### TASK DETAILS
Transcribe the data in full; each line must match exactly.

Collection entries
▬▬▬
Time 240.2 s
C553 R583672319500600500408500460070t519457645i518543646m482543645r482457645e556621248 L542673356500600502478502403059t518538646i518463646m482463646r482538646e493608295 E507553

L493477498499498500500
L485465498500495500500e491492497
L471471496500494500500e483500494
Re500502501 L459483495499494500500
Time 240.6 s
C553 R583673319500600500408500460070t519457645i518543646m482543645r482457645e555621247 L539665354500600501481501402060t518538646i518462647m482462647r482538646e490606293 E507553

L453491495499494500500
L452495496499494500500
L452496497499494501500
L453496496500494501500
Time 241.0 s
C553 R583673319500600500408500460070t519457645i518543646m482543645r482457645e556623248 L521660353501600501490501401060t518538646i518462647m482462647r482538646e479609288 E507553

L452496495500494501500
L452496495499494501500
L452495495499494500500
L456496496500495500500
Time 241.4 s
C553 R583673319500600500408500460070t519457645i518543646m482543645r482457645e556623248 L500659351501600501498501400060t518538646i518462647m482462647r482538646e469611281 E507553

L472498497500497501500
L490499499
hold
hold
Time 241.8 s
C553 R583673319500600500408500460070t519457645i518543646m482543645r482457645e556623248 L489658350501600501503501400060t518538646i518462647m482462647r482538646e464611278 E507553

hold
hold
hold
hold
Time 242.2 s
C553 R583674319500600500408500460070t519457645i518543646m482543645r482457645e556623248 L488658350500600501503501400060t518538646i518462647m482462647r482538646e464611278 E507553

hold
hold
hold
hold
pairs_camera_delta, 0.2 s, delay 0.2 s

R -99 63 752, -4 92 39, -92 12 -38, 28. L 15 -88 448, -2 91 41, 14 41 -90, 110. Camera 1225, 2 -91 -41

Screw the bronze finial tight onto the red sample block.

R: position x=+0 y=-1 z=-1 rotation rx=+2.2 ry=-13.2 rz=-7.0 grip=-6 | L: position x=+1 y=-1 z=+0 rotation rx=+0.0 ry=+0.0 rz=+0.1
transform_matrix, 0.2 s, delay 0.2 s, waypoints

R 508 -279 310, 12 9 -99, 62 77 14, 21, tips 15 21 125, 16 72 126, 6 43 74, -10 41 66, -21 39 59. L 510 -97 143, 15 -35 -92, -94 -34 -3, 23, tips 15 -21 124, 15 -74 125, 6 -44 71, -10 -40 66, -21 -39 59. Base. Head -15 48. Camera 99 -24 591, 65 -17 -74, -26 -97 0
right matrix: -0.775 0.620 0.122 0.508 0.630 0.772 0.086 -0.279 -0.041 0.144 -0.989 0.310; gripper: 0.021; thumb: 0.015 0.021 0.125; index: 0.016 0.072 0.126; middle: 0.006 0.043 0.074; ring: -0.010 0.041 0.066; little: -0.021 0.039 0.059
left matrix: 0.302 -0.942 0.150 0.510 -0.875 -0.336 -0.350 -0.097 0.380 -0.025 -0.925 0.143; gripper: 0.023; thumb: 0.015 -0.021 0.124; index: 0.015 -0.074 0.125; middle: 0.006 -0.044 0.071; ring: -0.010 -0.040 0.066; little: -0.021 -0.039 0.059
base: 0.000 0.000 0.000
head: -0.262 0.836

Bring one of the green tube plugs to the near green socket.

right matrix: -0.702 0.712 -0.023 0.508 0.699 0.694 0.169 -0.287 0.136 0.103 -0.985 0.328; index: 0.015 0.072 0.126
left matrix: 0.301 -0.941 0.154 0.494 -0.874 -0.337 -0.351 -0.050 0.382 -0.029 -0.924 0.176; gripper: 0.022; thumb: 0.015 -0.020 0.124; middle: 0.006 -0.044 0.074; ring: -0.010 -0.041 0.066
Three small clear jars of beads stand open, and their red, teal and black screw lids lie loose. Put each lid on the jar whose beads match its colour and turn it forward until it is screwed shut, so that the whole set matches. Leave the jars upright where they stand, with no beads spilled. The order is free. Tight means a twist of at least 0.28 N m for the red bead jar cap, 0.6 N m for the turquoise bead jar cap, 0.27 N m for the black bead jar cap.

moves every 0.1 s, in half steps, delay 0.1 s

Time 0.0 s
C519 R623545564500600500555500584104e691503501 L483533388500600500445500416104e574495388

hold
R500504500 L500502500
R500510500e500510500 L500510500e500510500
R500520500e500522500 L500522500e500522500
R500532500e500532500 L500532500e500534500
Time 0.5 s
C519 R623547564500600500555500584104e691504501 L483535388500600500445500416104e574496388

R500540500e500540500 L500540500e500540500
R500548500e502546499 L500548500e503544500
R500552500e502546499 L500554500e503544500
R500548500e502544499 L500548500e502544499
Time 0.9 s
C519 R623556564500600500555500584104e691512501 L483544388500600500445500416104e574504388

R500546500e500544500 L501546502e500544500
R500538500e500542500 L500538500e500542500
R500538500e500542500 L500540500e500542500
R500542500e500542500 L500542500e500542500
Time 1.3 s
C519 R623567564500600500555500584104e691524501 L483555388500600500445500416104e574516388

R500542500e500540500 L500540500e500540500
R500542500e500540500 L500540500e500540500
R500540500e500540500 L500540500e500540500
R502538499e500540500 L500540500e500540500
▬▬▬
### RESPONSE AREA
Time 240.2 s
C553 R583672319500600500408500460070t519457645i518543646m482543645r482457645e556621248 L542673356500600502478502403059t518538646i518463646m482463646r482538646e493608295 E507553

L493477498499498500500
L485465498500495500500e491492497
L471471496500494500500e483500494
Re500502501 L459483495499494500500
Time 240.6 s
C553 R583673319500600500408500460070t519457645i518543646m482543645r482457645e555621247 L539665354500600501481501402060t518538646i518462647m482462647r482538646e490606293 E507553

L453491495499494500500
L452495496499494500500
L452496497499494501500
L453496496500494501500
Time 241.0 s
C553 R583673319500600500408500460070t519457645i518543646m482543645r482457645e556623248 L521660353501600501490501401060t518538646i518462647m482462647r482538646e479609288 E507553

L452496495500494501500
L452496495499494501500
L452495495499494500500
L456496496500495500500
Time 241.4 s
C553 R583673319500600500408500460070t519457645i518543646m482543645r482457645e556623248 L500659351501600501498501400060t518538646i518462647m482462647r482538646e469611281 E507553

L472498497500497501500
L490499499
hold
hold
Time 241.8 s
C553 R583673319500600500408500460070t519457645i518543646m482543645r482457645e556623248 L489658350501600501503501400060t518538646i518462647m482462647r482538646e464611278 E507553

hold
hold
hold
hold
Time 242.2 s
C553 R583674319500600500408500460070t519457645i518543646m482543645r482457645e556623248 L488658350500600501503501400060t518538646i518462647m482462647r482538646e464611278 E507553

hold
hold
hold
hold
pairs_camera_delta, 0.2 s, delay 0.2 s

R -99 63 752, -4 92 39, -92 12 -38, 28. L 15 -88 448, -2 91 41, 14 41 -90, 110. Camera 1225, 2 -91 -41

Screw the bronze finial tight onto the red sample block.

R: position x=+0 y=-1 z=-1 rotation rx=+2.2 ry=-13.2 rz=-7.0 grip=-6 | L: position x=+1 y=-1 z=+0 rotation rx=+0.0 ry=+0.0 rz=+0.1
transform_matrix, 0.2 s, delay 0.2 s, waypoints

R 508 -279 310, 12 9 -99, 62 77 14, 21, tips 15 21 125, 16 72 126, 6 43 74, -10 41 66, -21 39 59. L 510 -97 143, 15 -35 -92, -94 -34 -3, 23, tips 15 -21 124, 15 -74 125, 6 -44 71, -10 -40 66, -21 -39 59. Base. Head -15 48. Camera 99 -24 591, 65 -17 -74, -26 -97 0
right matrix: -0.775 0.620 0.122 0.508 0.630 0.772 0.086 -0.279 -0.041 0.144 -0.989 0.310; gripper: 0.021; thumb: 0.015 0.021 0.125; index: 0.016 0.072 0.126; middle: 0.006 0.043 0.074; ring: -0.010 0.041 0.066; little: -0.021 0.039 0.059
left matrix: 0.302 -0.942 0.150 0.510 -0.875 -0.336 -0.350 -0.097 0.380 -0.025 -0.925 0.143; gripper: 0.023; thumb: 0.015 -0.021 0.124; index: 0.015 -0.074 0.125; middle: 0.006 -0.044 0.071; ring: -0.010 -0.040 0.066; little: -0.021 -0.039 0.059
base: 0.000 0.000 0.000
head: -0.262 0.836

Bring one of the green tube plugs to the near green socket.

right matrix: -0.702 0.712 -0.023 0.508 0.699 0.694 0.169 -0.287 0.136 0.103 -0.985 0.328; index: 0.015 0.072 0.126
left matrix: 0.301 -0.941 0.154 0.494 -0.874 -0.337 -0.351 -0.050 0.382 -0.029 -0.924 0.176; gripper: 0.022; thumb: 0.015 -0.020 0.124; middle: 0.006 -0.044 0.074; ring: -0.010 -0.041 0.066
Three small clear jars of beads stand open, and their red, teal and black screw lids lie loose. Put each lid on the jar whose beads match its colour and turn it forward until it is screwed shut, so that the whole set matches. Leave the jars upright where they stand, with no beads spilled. The order is free. Tight means a twist of at least 0.28 N m for the red bead jar cap, 0.6 N m for the turquoise bead jar cap, 0.27 N m for the black bead jar cap.

moves every 0.1 s, in half steps, delay 0.1 s

Time 0.0 s
C519 R623545564500600500555500584104e691503501 L483533388500600500445500416104e574495388

hold
R500504500 L500502500
R500510500e500510500 L500510500e500510500
R500520500e500522500 L500522500e500522500
R500532500e500532500 L500532500e500534500
Time 0.5 s
C519 R623547564500600500555500584104e691504501 L483535388500600500445500416104e574496388

R500540500e500540500 L500540500e500540500
R500548500e502546499 L500548500e503544500
R500552500e502546499 L500554500e503544500
R500548500e502544499 L500548500e502544499
Time 0.9 s
C519 R623556564500600500555500584104e691512501 L483544388500600500445500416104e574504388

R500546500e500544500 L501546502e500544500
R500538500e500542500 L500538500e500542500
R500538500e500542500 L500540500e500542500
R500542500e500542500 L500542500e500542500
Time 1.3 s
C519 R623567564500600500555500584104e691524501 L483555388500600500445500416104e574516388

R500542500e500540500 L500540500e500540500
R500542500e500540500 L500540500e500540500
R500540500e500540500 L500540500e500540500
R502538499e500540500 L500540500e500540500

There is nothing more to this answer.